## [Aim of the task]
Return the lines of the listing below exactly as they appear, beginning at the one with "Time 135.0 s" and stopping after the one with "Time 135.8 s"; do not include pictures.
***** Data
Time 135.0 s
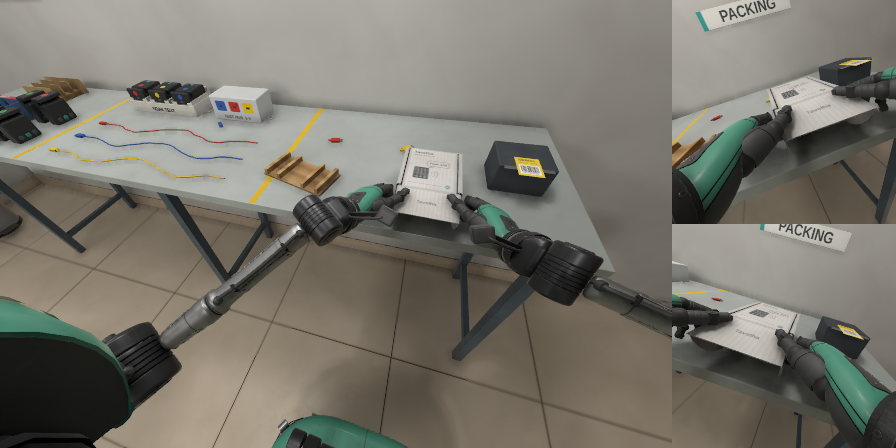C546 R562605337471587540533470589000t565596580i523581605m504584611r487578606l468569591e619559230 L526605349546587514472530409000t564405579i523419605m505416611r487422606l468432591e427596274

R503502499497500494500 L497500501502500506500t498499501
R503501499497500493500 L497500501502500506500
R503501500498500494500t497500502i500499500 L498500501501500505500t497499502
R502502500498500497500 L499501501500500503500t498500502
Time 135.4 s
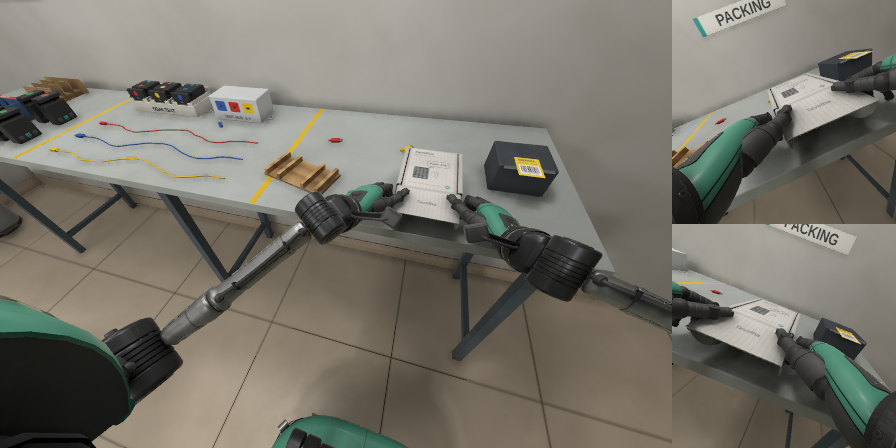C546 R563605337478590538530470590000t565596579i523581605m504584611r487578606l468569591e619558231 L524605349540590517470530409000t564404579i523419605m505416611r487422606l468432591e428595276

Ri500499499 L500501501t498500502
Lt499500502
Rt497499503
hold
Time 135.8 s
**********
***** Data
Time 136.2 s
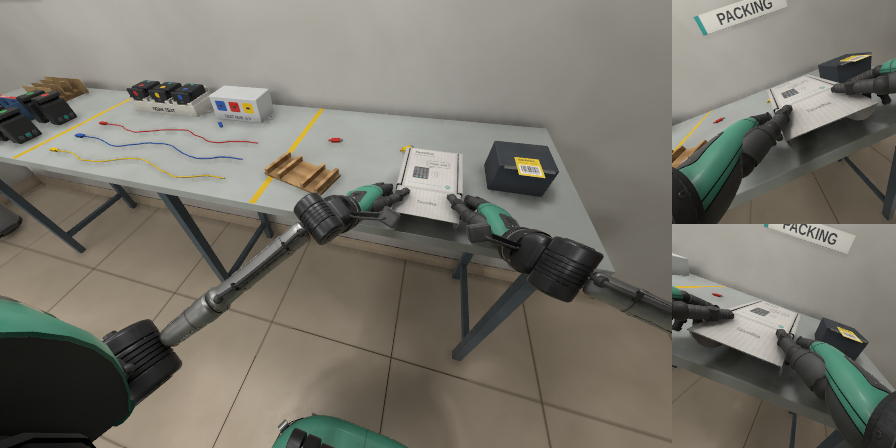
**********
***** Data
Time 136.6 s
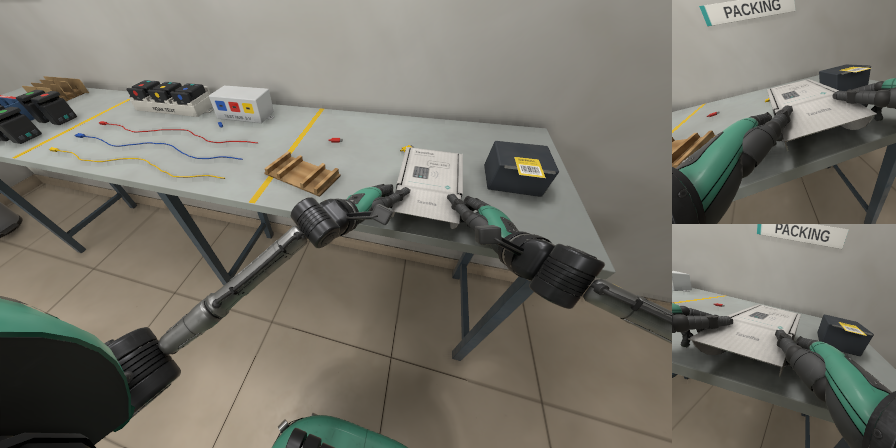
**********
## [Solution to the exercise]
Time 135.0 s
C546 R562605337471587540533470589000t565596580i523581605m504584611r487578606l468569591e619559230 L526605349546587514472530409000t564405579i523419605m505416611r487422606l468432591e427596274

R503502499497500494500 L497500501502500506500t498499501
R503501499497500493500 L497500501502500506500
R503501500498500494500t497500502i500499500 L498500501501500505500t497499502
R502502500498500497500 L499501501500500503500t498500502
Time 135.4 s
C546 R563605337478590538530470590000t565596579i523581605m504584611r487578606l468569591e619558231 L524605349540590517470530409000t564404579i523419605m505416611r487422606l468432591e428595276

Ri500499499 L500501501t498500502
Lt499500502
Rt497499503
hold
Time 135.8 s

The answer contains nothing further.